Ничего не знаю лучше Apassionata, – сказал он однажды, – готов слушать ее каждый день. <…> Но часто слушать музыку не могу, действует на нервы, хочется милые глупости говорить и гладить по головкам людей <…>. А сегодня гладить по головке никого нельзя – руку откусят, и надобно бить по головкам, бить безжалостно <…>10.

Глава 1

Темные силы

Сегодня министр – завтра банкир; сегодня банкир – завтра министр. <…> На войне наживается кучка банкиров, которая держит в руках весь мир.

В марте 1916 года британский офицер по имени Сэмюел Хор отправился в Россию. Меньше всего он думал о социализме и революции. Если бы кто-нибудь спросил Хора, зачем он едет, он бы, наверное, пробормотал что-то вроде того, что хочет послужить Англии. Когда началась война с Германией, Хор был среди первых, кто записался в Добровольческую кавалерию Норфолкского полка, но выяснилось, что по слабости здоровья он негоден для фронтовой службы. Вместо этого 36-летний Хор был завербован сэром Мэнсфилдом Смит-Каммингом, легендарным “К”, для работы на британскую разведку в Петрограде1. Пока другие представители его класса сидели в окопах, Хор овладевал наукой шпионажа, перлюстрации и шифрования. По всей вероятности, ему приходилось также экспериментировать с изменением внешности. Новый начальник был на этом буквально помешан и заказывал свои конспиративные одеяния в театральной мастерской Уильяма Берри Кларксона на Уодор-стрит в Сохо2.
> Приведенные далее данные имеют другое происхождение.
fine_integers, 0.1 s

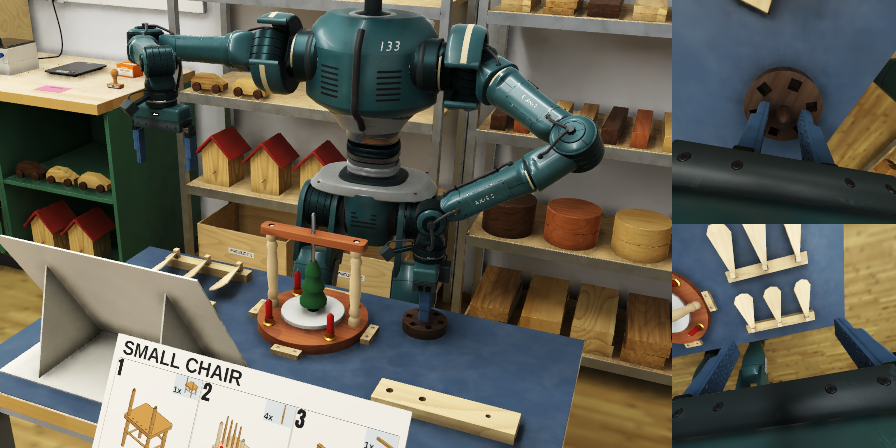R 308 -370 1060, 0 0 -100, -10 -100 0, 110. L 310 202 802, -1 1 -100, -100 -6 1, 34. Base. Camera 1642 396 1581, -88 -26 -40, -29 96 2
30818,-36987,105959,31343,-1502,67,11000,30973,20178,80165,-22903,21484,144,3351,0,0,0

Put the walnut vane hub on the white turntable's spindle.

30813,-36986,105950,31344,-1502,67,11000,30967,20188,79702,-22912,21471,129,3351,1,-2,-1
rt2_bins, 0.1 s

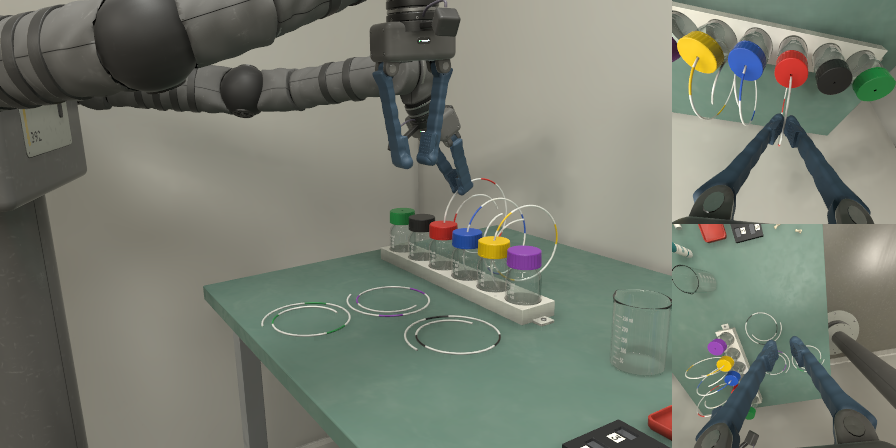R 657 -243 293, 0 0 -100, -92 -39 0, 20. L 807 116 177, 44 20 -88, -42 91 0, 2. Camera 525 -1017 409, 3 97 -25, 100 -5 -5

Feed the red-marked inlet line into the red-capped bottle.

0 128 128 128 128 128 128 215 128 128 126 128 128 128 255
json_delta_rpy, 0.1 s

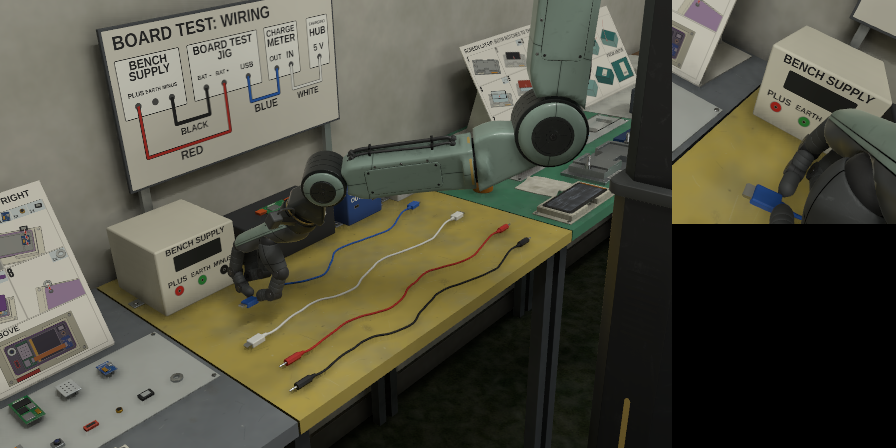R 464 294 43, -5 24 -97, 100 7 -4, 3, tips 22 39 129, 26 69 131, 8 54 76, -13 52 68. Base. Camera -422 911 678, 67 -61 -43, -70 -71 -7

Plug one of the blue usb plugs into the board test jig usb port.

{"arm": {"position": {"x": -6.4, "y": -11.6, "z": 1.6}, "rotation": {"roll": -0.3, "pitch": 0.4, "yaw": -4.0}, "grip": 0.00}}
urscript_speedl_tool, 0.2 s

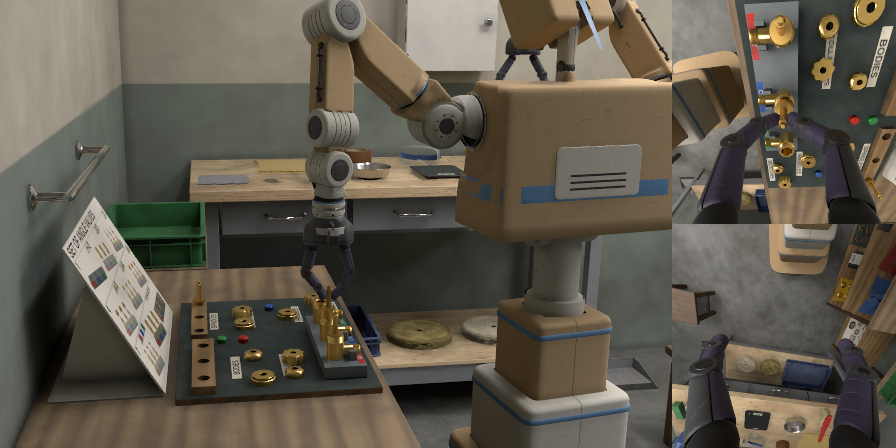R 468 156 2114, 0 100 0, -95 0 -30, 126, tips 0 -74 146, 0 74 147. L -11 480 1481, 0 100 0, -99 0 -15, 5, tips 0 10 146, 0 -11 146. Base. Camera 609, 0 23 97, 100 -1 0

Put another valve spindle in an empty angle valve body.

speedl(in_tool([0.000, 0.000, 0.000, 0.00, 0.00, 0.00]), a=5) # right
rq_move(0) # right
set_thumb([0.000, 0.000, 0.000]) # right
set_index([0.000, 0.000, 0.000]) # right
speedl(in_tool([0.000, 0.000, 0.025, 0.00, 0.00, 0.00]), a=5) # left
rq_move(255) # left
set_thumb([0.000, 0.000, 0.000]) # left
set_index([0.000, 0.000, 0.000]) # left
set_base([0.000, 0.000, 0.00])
Задание, которое получил Хор, было непростым: он должен был выяснить, соблюдают ли русские союзники военное эмбарго на торговлю с Германией. Британцы были особо заинтересованы в этом вопросе: после победы в войне они надеялись продвинуться на русский рынок. А тем временем существовали опасения, что продолжающиеся торговые сношения между Россией и Германией могут служить прикрытием для шпионажа и, возможно, саботажа. В сотрудничестве с довольно хаотически работающим российским Комитетом по ограничению снабжения и торговли неприятеля Хору предстояло постоянно отслеживать пути российского импорта, игроков на этом рынке и любые жалобы на тот или иной дефицит3.